Limitations & Future Work¶

Prompt initialization strategies unexplored: The authors acknowledge that no new prompt initialization method is proposed; the random initialization from VPT is retained. Improved initialization may further boost performance.
Validation limited to ViT-B/16 and ViT-L: Larger-scale models (e.g., ViT-H, ViT-G) are not evaluated, leaving cross-model generalizability unconfirmed.
Fixed cross-attention placement: The same cross-attention layout is applied across all layers; layer-adaptive deployment strategies are not explored.
Comparison with recent PEFT methods omitted: Newer methods such as QLoRA and DoRA are not included in the evaluation.

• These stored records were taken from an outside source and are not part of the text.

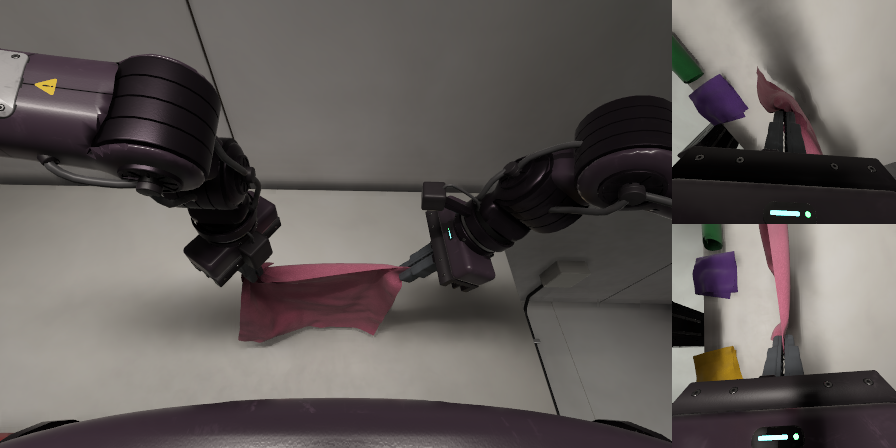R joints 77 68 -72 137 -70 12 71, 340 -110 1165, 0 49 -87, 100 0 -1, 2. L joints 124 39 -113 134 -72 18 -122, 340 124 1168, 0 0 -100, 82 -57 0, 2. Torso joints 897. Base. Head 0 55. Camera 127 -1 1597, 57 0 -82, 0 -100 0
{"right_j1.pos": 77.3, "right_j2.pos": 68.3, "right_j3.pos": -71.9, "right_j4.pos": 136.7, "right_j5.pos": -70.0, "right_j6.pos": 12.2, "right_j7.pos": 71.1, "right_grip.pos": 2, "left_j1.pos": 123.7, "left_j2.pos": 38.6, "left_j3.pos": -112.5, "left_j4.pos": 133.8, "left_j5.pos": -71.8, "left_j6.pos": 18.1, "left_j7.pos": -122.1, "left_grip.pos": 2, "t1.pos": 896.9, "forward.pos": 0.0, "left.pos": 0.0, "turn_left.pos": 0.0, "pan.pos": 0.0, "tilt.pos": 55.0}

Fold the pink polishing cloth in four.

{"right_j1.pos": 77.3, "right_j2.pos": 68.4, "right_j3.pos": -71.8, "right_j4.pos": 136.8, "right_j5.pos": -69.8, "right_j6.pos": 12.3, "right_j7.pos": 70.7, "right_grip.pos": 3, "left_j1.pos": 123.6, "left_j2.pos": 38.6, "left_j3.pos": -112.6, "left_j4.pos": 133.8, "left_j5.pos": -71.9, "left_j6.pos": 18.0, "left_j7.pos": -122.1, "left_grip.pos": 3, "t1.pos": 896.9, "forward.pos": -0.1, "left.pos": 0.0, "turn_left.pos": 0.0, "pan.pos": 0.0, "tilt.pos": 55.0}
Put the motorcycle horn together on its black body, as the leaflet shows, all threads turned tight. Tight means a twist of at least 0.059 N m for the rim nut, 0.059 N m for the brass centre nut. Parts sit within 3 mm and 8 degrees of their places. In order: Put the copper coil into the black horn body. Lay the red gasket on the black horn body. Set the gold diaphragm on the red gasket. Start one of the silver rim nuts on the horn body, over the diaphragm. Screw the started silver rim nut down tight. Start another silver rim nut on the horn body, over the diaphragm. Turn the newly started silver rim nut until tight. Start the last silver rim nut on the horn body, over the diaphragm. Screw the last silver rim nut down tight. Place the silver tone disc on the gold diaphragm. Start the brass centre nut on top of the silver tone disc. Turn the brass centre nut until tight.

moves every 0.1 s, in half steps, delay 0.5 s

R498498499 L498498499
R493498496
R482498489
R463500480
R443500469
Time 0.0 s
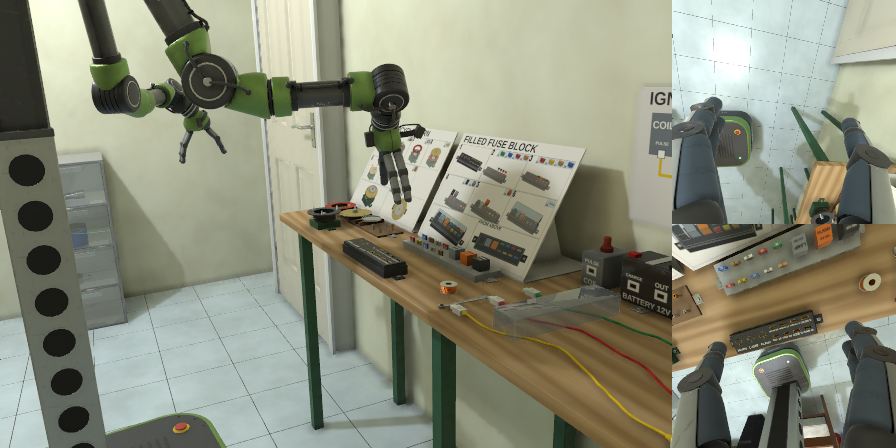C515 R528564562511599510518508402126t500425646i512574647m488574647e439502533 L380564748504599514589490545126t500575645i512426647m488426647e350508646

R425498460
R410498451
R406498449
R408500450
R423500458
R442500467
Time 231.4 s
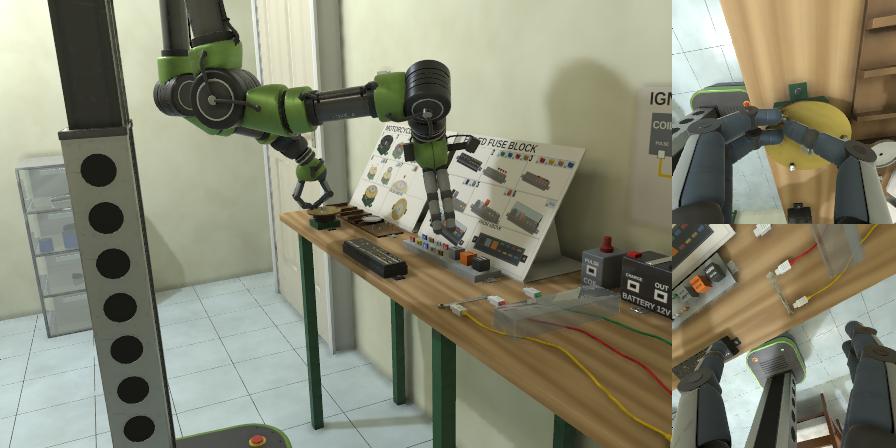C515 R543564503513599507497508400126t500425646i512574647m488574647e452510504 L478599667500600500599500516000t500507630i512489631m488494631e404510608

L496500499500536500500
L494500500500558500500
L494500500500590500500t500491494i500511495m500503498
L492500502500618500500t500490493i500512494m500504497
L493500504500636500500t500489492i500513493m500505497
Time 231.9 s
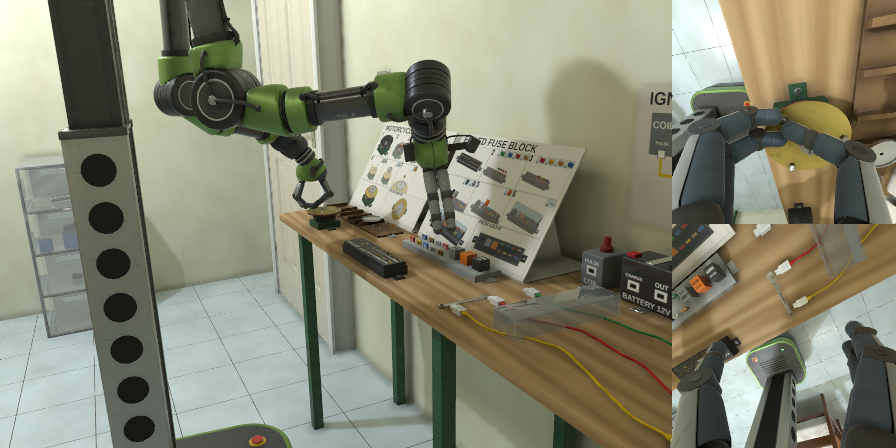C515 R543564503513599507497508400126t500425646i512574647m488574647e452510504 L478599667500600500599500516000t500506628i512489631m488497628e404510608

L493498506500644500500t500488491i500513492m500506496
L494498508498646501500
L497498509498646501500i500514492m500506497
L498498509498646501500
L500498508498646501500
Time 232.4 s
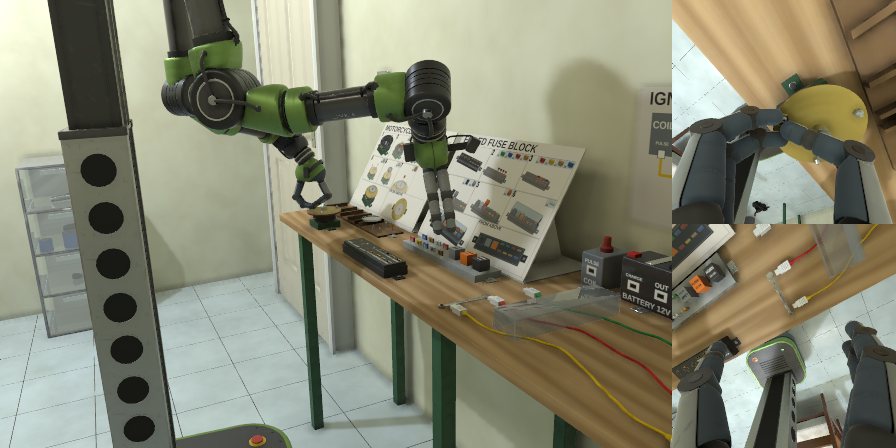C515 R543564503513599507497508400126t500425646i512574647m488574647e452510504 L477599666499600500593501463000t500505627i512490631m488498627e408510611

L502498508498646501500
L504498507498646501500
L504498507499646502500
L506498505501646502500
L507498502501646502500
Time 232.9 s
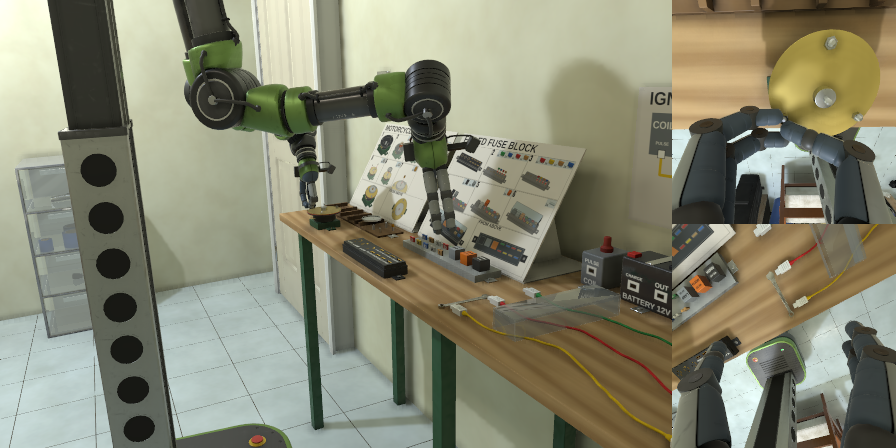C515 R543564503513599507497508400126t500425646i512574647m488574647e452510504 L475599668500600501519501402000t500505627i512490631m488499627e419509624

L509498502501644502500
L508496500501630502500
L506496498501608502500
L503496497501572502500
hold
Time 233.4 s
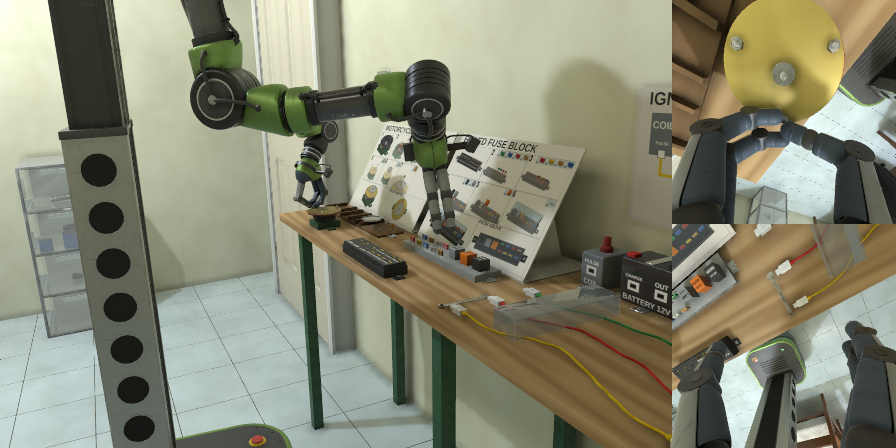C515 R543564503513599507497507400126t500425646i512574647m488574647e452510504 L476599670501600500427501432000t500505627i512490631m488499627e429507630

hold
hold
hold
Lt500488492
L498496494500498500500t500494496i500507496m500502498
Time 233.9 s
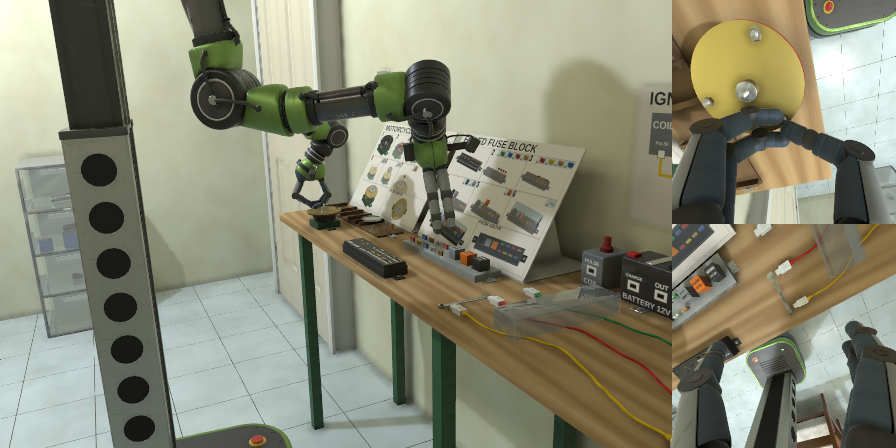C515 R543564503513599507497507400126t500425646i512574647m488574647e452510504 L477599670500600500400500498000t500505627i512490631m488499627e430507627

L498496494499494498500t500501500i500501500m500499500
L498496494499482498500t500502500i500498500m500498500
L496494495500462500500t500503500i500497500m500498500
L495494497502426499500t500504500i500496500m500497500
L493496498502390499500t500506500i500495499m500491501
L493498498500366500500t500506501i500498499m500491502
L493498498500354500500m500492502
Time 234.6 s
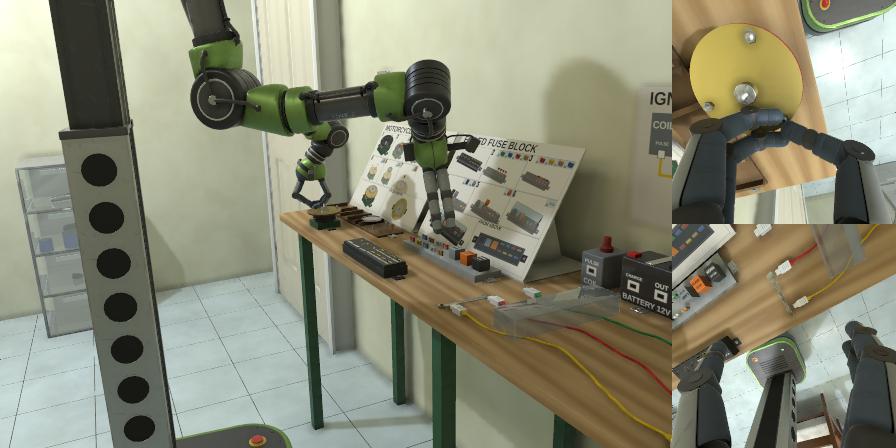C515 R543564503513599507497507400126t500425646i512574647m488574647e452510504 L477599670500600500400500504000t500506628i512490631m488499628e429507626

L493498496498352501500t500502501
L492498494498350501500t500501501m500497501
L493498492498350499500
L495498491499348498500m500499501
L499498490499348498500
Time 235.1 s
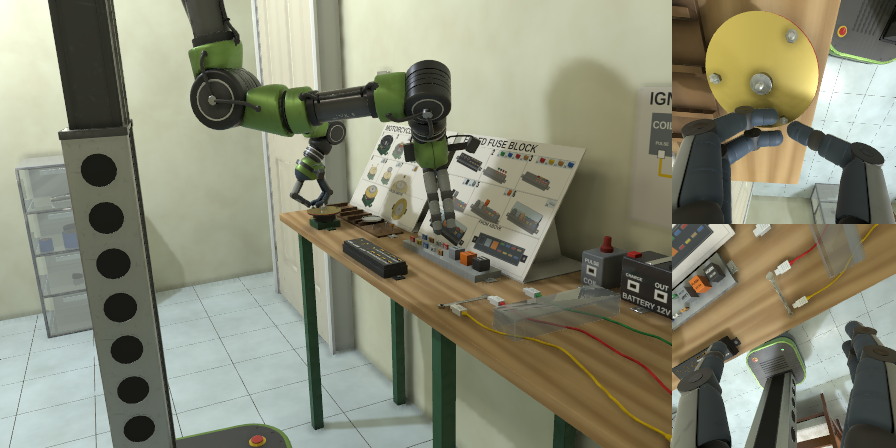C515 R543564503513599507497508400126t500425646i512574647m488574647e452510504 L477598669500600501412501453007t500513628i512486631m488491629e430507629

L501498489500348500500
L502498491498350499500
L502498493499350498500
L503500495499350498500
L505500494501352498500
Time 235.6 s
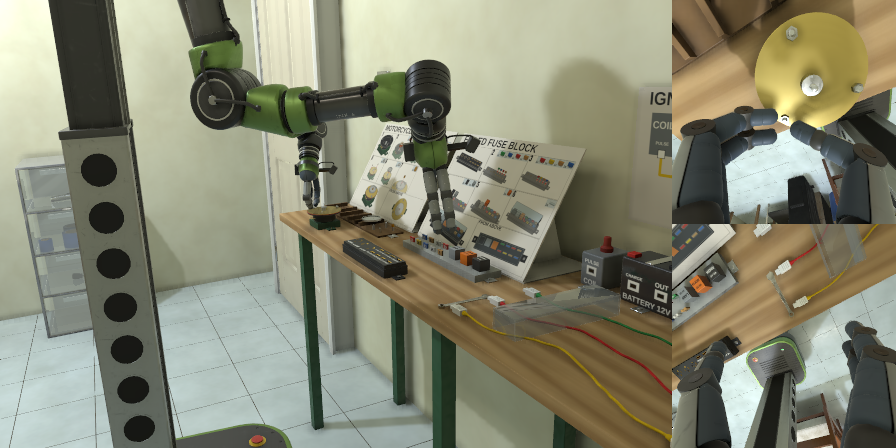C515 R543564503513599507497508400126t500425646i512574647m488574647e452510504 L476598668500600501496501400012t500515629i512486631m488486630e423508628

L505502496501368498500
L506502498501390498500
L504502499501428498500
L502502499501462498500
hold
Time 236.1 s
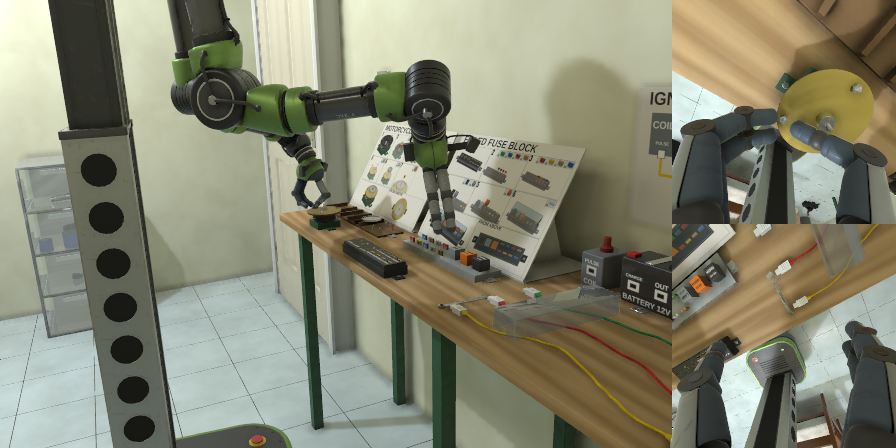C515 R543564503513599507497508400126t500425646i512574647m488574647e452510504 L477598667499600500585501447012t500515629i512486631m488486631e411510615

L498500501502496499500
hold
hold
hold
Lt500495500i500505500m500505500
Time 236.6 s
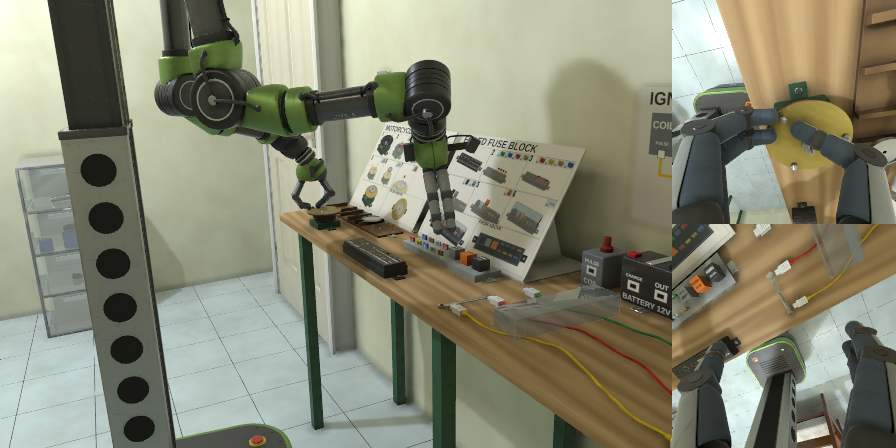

vs. VPT: VPT concatenates prompts into self-attention; CVPT decouples them via an independent cross-attention module. CVPT outperforms VPT by 5.2% on VTAB-1K and is not constrained by prompt count.
vs. Adapter (AdaptFormer): Adapters insert small learnable modules within Transformer blocks. CVPT achieves comparable or superior results via a fundamentally different approach (prompt + cross-attention), demonstrating that neither paradigm is inherently superior.
vs. E²VPT: E²VPT restricts prompts to the key-value matrices but still operates within the self-attention framework. CVPT entirely removes prompts from self-attention.

Rating¶

Novelty: ⭐⭐⭐⭐ — The decoupling perspective is the key contribution; cross-attention itself is not novel, but its application to VPT improvement is original.
Experimental Thoroughness: ⭐⭐⭐⭐⭐ — 25 datasets, 3 task categories, comprehensive ablation studies and efficiency analyses.
Writing Quality: ⭐⭐⭐⭐ — Clear analysis with a coherent problem–method–experiment narrative.
Value: ⭐⭐⭐⭐ — Challenges established beliefs about prompt vs. adapter methods and offers important insights for the PEFT community.